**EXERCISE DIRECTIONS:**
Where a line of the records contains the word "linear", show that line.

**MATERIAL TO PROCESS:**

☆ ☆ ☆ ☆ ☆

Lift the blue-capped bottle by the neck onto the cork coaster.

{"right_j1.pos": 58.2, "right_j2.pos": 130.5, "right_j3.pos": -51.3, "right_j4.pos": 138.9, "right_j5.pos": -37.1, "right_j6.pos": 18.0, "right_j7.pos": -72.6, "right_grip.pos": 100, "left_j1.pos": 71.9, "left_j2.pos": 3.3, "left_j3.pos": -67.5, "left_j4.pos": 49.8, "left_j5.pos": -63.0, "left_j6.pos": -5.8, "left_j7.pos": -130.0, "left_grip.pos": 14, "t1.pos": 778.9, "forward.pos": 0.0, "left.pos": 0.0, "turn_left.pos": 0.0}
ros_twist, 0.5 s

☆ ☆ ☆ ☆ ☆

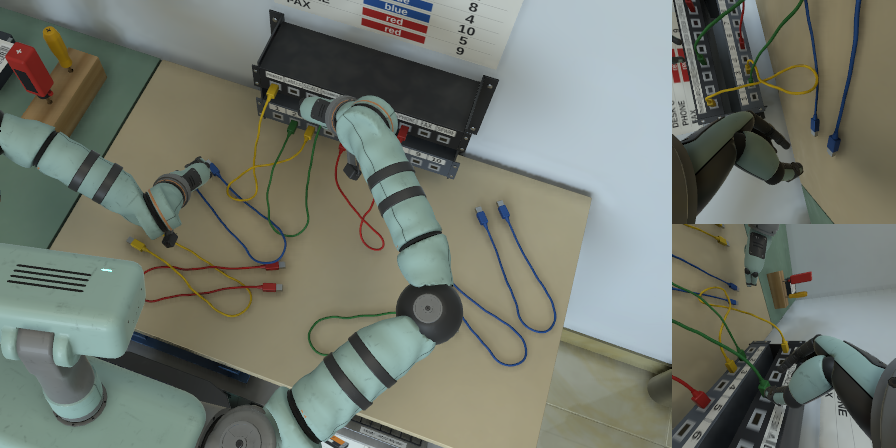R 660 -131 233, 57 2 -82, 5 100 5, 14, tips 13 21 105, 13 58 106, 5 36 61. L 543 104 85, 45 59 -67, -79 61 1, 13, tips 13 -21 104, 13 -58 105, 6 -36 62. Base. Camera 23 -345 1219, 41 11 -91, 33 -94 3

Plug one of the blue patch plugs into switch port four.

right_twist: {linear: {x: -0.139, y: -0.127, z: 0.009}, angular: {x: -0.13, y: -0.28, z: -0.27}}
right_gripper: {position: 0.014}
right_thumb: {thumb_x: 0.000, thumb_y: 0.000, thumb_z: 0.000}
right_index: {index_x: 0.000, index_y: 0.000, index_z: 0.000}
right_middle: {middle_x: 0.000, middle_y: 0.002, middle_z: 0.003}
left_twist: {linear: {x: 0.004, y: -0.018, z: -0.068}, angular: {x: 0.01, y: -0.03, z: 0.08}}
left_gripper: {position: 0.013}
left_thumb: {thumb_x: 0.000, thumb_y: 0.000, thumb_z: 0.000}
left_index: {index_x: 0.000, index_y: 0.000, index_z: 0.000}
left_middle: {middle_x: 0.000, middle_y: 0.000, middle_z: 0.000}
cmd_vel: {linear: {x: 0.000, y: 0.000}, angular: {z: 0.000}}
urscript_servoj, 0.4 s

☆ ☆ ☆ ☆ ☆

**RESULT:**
right_twist: {linear: {x: -0.139, y: -0.127, z: 0.009}, angular: {x: -0.13, y: -0.28, z: -0.27}}
left_twist: {linear: {x: 0.004, y: -0.018, z: -0.068}, angular: {x: 0.01, y: -0.03, z: 0.08}}
cmd_vel: {linear: {x: 0.000, y: 0.000}, angular: {z: 0.000}}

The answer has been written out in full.